Il potere è donna ai comandi di Cina Inc

di Sara Cristaldi Yang Mianmian, presidente di Haier Group. Sun Yaofang, ceo di Huawei Tecnologies. Gong Mingzhu, presidente di Gree Electric Appliances. Cosa hanno in comune questi tre potenti capitani di industria? Sono cinesi, sono donne e sono le prime delle sei presenti in graduatoria (a partire dal 17° posto) nell'ultima classifica di Fortune dedicata alle 50 donne che danno volto al potere internazionale.

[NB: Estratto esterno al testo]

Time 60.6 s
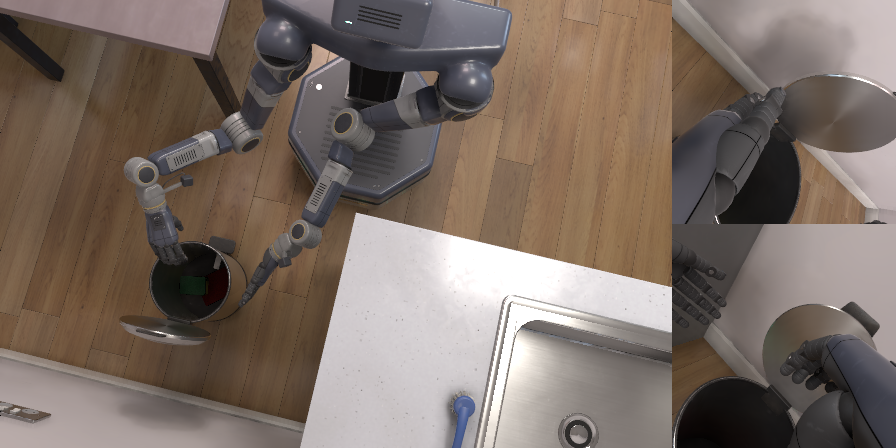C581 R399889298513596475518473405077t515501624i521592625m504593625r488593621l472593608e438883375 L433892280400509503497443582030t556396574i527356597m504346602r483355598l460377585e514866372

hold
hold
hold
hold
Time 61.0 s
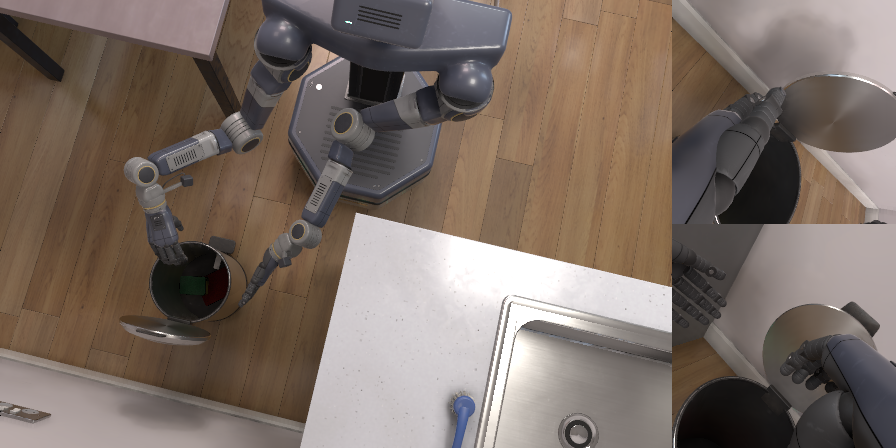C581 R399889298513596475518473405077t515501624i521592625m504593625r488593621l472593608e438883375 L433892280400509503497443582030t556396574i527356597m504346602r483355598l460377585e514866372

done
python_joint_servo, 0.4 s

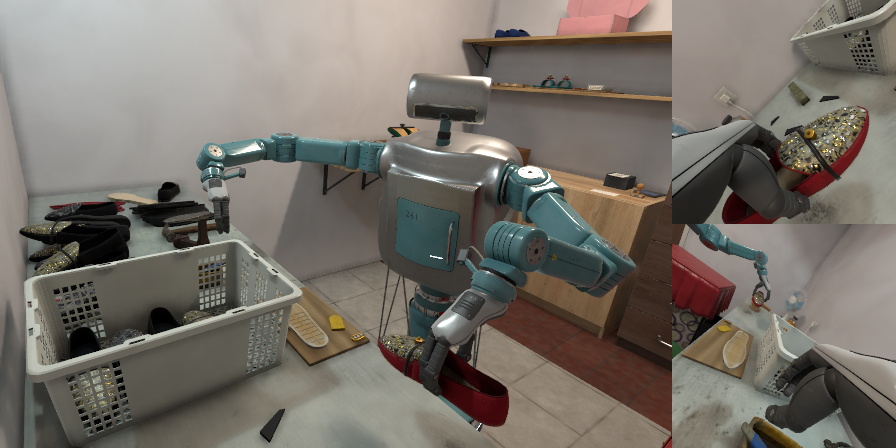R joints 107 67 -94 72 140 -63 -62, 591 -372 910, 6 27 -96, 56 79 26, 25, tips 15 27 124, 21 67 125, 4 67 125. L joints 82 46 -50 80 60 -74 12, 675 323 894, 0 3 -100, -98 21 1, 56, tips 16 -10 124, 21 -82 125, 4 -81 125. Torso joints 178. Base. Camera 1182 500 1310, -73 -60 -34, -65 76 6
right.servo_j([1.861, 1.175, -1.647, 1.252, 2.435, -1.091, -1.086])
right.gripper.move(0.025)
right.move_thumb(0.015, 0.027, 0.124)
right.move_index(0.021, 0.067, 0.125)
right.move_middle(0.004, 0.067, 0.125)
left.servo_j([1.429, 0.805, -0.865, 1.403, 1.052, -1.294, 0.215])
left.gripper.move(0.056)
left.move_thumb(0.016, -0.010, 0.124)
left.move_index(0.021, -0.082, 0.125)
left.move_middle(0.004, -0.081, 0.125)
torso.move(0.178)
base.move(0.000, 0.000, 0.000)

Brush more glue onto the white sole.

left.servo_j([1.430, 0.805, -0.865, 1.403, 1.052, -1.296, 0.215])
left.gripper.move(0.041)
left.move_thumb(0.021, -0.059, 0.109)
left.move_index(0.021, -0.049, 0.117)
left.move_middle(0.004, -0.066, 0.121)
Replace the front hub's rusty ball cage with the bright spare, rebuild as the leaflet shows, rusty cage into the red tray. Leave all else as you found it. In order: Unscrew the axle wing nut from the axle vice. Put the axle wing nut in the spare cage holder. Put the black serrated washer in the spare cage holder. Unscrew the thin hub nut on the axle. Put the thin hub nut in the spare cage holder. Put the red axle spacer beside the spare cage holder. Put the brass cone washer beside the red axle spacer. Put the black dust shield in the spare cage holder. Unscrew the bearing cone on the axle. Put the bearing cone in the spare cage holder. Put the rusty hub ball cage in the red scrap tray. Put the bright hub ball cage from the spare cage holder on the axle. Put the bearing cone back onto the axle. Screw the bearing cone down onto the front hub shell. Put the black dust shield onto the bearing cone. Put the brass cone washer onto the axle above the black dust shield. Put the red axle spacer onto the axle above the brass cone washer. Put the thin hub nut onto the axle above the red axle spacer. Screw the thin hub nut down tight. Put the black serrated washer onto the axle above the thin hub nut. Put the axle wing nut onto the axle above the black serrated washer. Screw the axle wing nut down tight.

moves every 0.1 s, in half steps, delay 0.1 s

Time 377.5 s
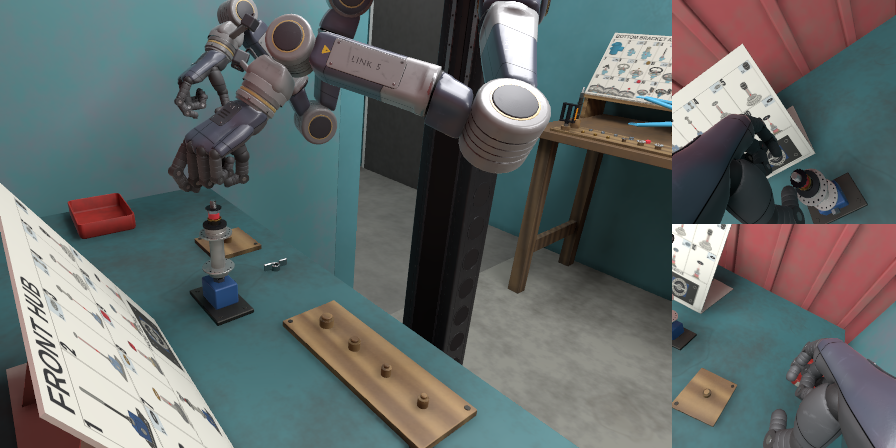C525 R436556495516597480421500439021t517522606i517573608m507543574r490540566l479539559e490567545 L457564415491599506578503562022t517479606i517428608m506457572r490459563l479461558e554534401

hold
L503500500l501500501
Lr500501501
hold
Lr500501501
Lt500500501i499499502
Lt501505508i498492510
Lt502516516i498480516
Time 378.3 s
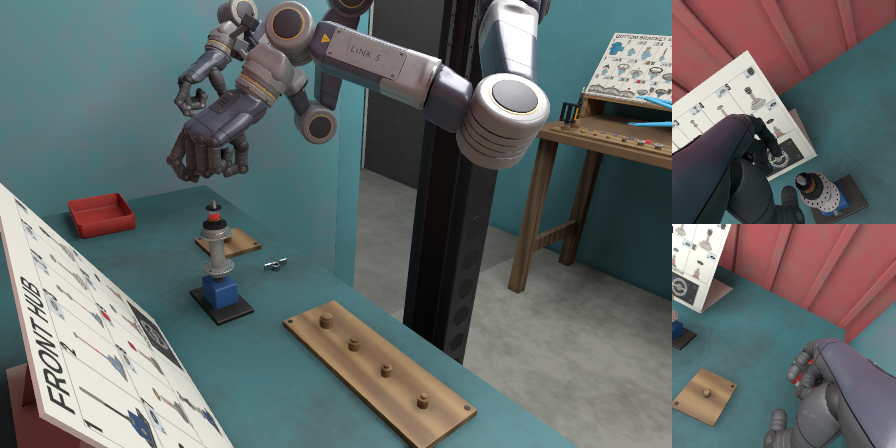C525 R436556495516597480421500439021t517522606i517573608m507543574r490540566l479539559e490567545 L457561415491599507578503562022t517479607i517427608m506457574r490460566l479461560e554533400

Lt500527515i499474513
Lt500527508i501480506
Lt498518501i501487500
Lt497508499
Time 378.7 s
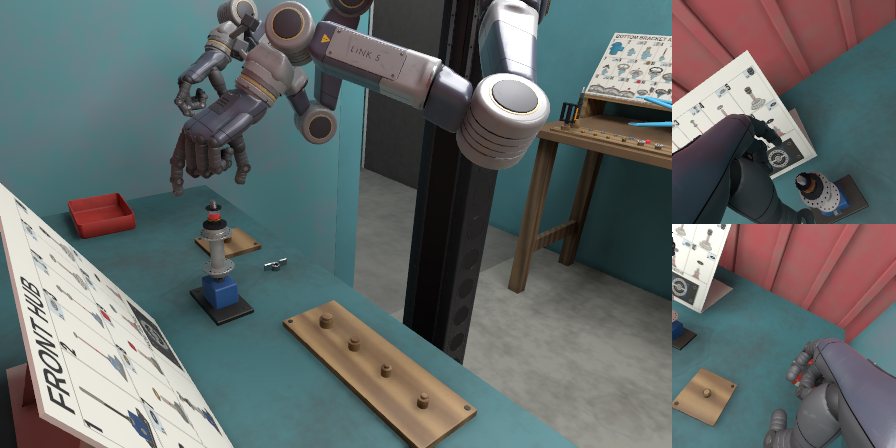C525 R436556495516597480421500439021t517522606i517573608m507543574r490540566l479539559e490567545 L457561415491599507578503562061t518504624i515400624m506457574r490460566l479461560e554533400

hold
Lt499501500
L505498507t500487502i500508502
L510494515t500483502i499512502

Ma sono anche il volto della Cina moderna che il 1° ottobre festeggerà i 60 anni di vita della Repubblica popolare, con orgoglio nazionalista e non senza molte contraddizioni, acuite in alcuni casi dallo sviluppo a tappe forzate imposto dal "capitalismo socialista" o "socialismo di mercato" (come chiamare lo si voglia), che ha letteralmente cambiato i connotati al paese ereditato dal fondatore Maozedong.
Donne, dunque, e potenti. A capo, si badi bene, di veri e propri fiori all'occhiello di un'industria cinese la cui avanguardia ha ormai compiuto sì un "grande balzo in avanti" (per rimanere sulla lunghezza d'onda dell'oratoria maoista) ma lo ha soprattutto compiuto oltre frontiera, non più timorosa degli attacchi dei nemici esteri cui per millenni hanno opposto resistenza i contrafforti difensivi della Grande Muraglia prima e l'autarchia comunista dopo.
Certo per gli uomini e le donne cinesi il cammino da compiere sulla strada dello sviluppo resta lungo, come sottolinea Steve Roach, ceo di Morgan Stanley Asia, nel suo libro "Next Asia" in uscita questo mese. Ma anche una riconosciuta Cassandra della globalizzazione come lui non può mancare di essere ottimista sul futuro dell'Asia e della Cina. E il fatto che nel caso di quest'ultima il destino sia nelle mani dell'altra metà del cielo più che in altri paesi la dice lunga sul modello di sviluppo cinese. Ancor oggi da studiare con meno stereotipi e pregiudizi.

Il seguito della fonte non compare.